Date: Fri Dec 19 2025 - 03:33:43 EST

On 12/18/25 12:56, Ryan Roberts wrote:

+ David, Lorenzo, Matthew

Hoping someone might be able to explain to me how this all really works! :-|

On 18/12/2025 11:53, Ryan Roberts wrote:

On 18/12/2025 04:55, Dev Jain wrote:

On 17/12/25 8:50 pm, Ryan Roberts wrote:

On 17/12/2025 12:02, Uladzislau Rezki wrote:

On 16/12/2025 21:19, Uladzislau Rezki (Sony) wrote:

Introduce a module parameter to enable or disable the large-order
allocation path in vmalloc. High-order allocations are disabled by
default so far, but users may explicitly enable them at runtime if
desired.

High-order pages allocated for vmalloc are immediately split into
order-0 pages and later freed as order-0, which means they do not
feed the per-CPU page caches. As a result, high-order attempts tend
to bypass the PCP fastpath and fall back to the buddy allocator that
can affect performance.

However, when the PCP caches are empty, high-order allocations may
show better performance characteristics especially for larger
allocation requests.

I wonder if a better solution would be "allocate order-0 if available in pcp,
else try large order, else fallback to order-0" Could that provide the best of
all worlds without needing a configuration knob?

I am not sure, to me it looks like a bit odd.

Perhaps it would feel better if it was generalized to "first try allocation from
PCP list, highest to lowest order, then try allocation from the buddy, highest
to lowest order"?

Ideally it would be
good just free it as high-order page and not order-0 peaces.

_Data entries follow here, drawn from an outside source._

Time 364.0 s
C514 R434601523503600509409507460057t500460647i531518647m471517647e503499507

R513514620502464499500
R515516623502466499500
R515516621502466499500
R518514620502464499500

Yeah perhaps that's better. How about something like this (very lightly tested
and no performance results yet):

(And I should admit I'm not 100% sure it is safe to call free_frozen_pages()
with a contiguous run of order-0 pages, but I'm not seeing any warnings or
memory leaks when running mm selftests...)

Wow I wasn't aware that we can do this. I see that free_hotplug_page_range() in
arm64/mmu.c already does this - it computes order from size and passes it to
__free_pages().

Hmm that looks dodgy to me. But I'm not sure I actually understand what is going
on...

Prior to looking at this yesterday, my understanding was this: At the struct
page level, you can either allocate compond or non-compound. order-0 is
non-compound by definition. A high-order non-compound page is just a contiguous
set of order-0 pages, each with individual reference counts and other meta data.

Not quite. A high-order non-compound allocation will only use the refcount of page[0].

When not returning that memory in the same order to the buddy, we first have to split that high-order allocation. That will initialize the refcounts and split page-owner data, alloc tag tracking etc.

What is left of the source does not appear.